It’s quite dangerous and strenuous on your heart to have high blood pressure, but taking medication for hypertension is also not ideal. Controlling and reducing high blood pressure requires some lifestyle adjustments such as the following:
1. Control your weight
If you’re overweight, it exacerbates the effects of hypertension. Losing as little as 5 kg can already reduce hypertension, so speak to your doctor about effective weight management to help lower your blood pressure.
2. Get regular exercise
Fitting in moderate exercise of 30 to 60 minutes per day can have a huge impact on lowering your blood pressure. Consult with your doctor about developing an effective exercise routine – a 20-minute walk followed by 10 minutes of light strength training will have a great effect on hypertension. Avoid irregular bursts of overly strenuous exercises.
3. Eat healthy
Keep sodium to a minimum (and counter it with potassium, such as that in bananas) and make sure you get plenty of fresh fruits and vegetables, along with a diet rich in oats, whole grains, and low-fat dairy.

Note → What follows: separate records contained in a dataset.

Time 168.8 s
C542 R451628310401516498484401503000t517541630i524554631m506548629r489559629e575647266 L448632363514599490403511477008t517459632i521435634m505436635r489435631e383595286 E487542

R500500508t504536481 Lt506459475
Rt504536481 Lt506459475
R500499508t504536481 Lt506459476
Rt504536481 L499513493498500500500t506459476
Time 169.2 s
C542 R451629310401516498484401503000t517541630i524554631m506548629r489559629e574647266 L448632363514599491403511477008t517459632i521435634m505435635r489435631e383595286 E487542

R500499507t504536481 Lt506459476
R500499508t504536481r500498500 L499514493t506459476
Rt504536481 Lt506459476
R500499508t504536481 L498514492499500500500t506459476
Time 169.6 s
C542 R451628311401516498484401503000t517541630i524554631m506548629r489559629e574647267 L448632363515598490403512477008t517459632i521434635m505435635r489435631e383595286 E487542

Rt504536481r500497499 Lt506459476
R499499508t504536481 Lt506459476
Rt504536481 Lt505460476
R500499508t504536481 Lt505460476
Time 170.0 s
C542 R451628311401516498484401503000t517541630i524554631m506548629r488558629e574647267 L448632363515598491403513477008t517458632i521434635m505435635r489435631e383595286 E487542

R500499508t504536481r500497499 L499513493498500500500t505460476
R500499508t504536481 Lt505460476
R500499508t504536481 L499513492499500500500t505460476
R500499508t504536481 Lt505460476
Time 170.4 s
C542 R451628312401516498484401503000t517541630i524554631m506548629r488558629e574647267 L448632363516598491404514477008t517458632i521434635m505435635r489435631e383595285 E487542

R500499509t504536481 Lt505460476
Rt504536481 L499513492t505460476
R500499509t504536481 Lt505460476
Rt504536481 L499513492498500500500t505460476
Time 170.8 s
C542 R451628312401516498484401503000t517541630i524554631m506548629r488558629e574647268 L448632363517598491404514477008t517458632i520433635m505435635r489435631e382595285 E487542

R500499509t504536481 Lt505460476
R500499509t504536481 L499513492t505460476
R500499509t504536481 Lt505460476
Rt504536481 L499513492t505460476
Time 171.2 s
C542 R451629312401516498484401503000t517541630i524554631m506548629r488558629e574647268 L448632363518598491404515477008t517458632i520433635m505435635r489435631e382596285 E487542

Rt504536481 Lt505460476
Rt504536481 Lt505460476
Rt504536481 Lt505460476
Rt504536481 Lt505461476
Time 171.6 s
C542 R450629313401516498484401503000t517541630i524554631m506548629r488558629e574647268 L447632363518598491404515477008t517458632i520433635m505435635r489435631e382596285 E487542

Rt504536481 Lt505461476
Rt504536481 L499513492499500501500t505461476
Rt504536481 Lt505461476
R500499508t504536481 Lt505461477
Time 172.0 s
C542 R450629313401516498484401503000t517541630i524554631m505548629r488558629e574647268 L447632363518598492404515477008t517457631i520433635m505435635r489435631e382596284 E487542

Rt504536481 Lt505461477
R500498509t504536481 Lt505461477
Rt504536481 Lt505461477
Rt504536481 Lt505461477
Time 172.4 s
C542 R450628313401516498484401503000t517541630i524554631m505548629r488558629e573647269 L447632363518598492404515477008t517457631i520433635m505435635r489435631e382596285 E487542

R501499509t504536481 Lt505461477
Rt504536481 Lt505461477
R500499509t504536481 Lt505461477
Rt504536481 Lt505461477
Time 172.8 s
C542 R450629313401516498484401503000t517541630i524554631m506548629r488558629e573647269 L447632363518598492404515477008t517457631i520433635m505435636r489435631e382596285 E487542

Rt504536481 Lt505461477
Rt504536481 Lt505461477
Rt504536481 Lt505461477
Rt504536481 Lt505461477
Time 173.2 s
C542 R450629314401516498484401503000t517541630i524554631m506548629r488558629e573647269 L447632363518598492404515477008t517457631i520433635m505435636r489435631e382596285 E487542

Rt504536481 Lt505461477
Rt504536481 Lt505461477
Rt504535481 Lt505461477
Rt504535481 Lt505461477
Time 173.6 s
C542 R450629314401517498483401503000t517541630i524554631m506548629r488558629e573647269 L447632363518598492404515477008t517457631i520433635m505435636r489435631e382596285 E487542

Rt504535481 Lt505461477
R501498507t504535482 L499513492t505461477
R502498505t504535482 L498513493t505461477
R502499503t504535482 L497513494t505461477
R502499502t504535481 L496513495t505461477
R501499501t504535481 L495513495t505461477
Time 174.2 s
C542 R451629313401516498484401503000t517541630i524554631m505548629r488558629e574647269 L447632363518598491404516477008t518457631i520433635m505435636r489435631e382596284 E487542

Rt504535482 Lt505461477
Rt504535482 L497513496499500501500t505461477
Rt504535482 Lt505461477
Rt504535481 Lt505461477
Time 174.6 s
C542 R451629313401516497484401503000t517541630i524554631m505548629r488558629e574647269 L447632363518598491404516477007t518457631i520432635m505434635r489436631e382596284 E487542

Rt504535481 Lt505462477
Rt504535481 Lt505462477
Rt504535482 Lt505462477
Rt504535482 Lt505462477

4. Watch your alcohol consumption
Small amounts of alcohol can actually have a positive effect on your high blood pressure, but if you didn’t drink alcohol before, don’t start when you already have hypertension. Existing drinkers should keep alcohol intake to one drink, three times per week for women, and not more than two drinks for men.
5. Avoid smoke and smoking
Nicotine raises blood pressure, so hypertension is as good a reason as any to stop smoking or avoid being around smokers.
6. Avoid caffeine and stress
Caffeine doesn’t affect all hypertension sufferers, so to see if it affects you, check your blood pressure within half an hour after your last cup of coffee. If your blood pressure has risen five to 10 points, you are sensitive to the effects of caffeine and it’s best to reduce your intake to as little caffeine as possible – if any.
Stress can negatively impact hypertension. Either find a way to reduce your stress, or find a way to better manage the effects of stress. Breathing exercises and meditation, or yoga and massage are great de-stressors, but don’t be afraid of seeking professional help if the self-help route isn’t as effective you’d hoped it would be.